The SpooledTemporaryFile used by FastAPI/Starlette has the max_size attribute set to 1 MB, meaning that the data are spooled in memory until the file size exceeds 1 MB, at which point the data are written to a temporary file on disk, under the OS's temp directory. Hence, if you uploaded a file larger than 1 MB, it wouldn't be stored in memory, and calling file.file.read() would actually read the data from disk into memory. Thus, if the file is too large to fit into your server's RAM, you should rather read the file in chunks and process one chunk at a time, as described in "Read the File in chunks" section below. You may also have a look at this answer, which demonstrates another approach to upload a large file in chunks, using Starlette's .stream() method and streaming-form-data package that allows parsing streaming multipart/form-data chunks, which results in considerably minimising the time required to upload files.
If you have to define your endpoint with async def—as you might need to await for some other coroutines inside your route—then you should rather use asynchronous reading and writing of the contents, as demonstrated in this answer.

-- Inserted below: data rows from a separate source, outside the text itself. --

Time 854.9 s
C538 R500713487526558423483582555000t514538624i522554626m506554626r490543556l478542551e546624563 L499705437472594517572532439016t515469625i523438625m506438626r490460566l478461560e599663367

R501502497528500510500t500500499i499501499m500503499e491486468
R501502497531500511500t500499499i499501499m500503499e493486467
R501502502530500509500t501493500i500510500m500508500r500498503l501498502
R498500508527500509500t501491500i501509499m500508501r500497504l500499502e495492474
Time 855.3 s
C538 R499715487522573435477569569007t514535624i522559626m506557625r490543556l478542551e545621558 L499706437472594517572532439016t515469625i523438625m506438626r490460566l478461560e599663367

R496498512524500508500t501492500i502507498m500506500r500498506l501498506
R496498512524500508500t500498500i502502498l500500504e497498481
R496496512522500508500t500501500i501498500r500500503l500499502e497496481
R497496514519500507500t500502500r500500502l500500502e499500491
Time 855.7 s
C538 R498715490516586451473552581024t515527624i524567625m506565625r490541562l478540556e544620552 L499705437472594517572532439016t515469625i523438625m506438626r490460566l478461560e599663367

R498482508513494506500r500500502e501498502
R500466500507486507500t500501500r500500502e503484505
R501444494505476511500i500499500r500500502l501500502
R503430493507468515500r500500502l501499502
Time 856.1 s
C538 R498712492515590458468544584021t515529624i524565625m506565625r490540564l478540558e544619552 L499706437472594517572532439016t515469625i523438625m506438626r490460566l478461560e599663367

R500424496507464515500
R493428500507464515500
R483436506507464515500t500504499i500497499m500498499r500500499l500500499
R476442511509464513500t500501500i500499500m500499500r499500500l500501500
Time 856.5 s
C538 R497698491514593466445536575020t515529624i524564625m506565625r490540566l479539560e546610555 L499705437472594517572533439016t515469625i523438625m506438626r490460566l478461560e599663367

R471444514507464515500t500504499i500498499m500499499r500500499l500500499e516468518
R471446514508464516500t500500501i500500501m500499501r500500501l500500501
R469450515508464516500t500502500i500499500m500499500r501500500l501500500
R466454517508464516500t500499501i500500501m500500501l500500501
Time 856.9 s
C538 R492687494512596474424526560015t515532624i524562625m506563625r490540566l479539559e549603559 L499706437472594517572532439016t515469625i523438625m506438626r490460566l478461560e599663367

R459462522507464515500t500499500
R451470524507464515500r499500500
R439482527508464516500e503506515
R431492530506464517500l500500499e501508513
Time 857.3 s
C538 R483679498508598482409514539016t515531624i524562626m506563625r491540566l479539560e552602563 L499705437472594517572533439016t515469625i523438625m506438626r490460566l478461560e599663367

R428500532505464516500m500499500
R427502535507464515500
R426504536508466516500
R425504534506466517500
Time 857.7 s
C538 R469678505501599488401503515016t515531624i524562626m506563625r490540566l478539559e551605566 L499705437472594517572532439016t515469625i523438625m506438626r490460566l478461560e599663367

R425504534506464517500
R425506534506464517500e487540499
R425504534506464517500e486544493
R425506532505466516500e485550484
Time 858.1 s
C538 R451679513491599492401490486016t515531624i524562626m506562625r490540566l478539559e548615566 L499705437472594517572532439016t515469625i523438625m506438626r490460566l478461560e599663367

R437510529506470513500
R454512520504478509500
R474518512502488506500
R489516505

Moreover, if you need to send additional data (such as JSON data) together with uploading the file(s), please have a look at this answer. I would also suggest you have a look at this answer, which explains the difference between def and async def endpoints.
Upload Single File
app.py
from fastapi import File, UploadFile
#app.post("/upload")
def upload(file: UploadFile = File(...)):
try:
contents = file.file.read()
with open(file.filename, 'wb') as f:
f.write(contents)
except Exception:
return {"message": "There was an error uploading the file"}
finally:
file.file.close()
return {"message": f"Successfully uploaded {file.filename}"}
Read the File in chunks
As described earlier and in this answer, if the file is too big to fit into memory—for instance, if you have 8GB of RAM, you can't load a 50GB file (not to mention that the available RAM will always be less than the total amount installed on your machine, as other applications will be using some of the RAM)—you should rather load the file into memory in chunks and process the data one chunk at a time. This method, however, may take longer to complete, depending on the chunk size you choose—in the example below, the chunk size is 1024 * 1024 bytes (i.e., 1MB). You can adjust the chunk size as desired.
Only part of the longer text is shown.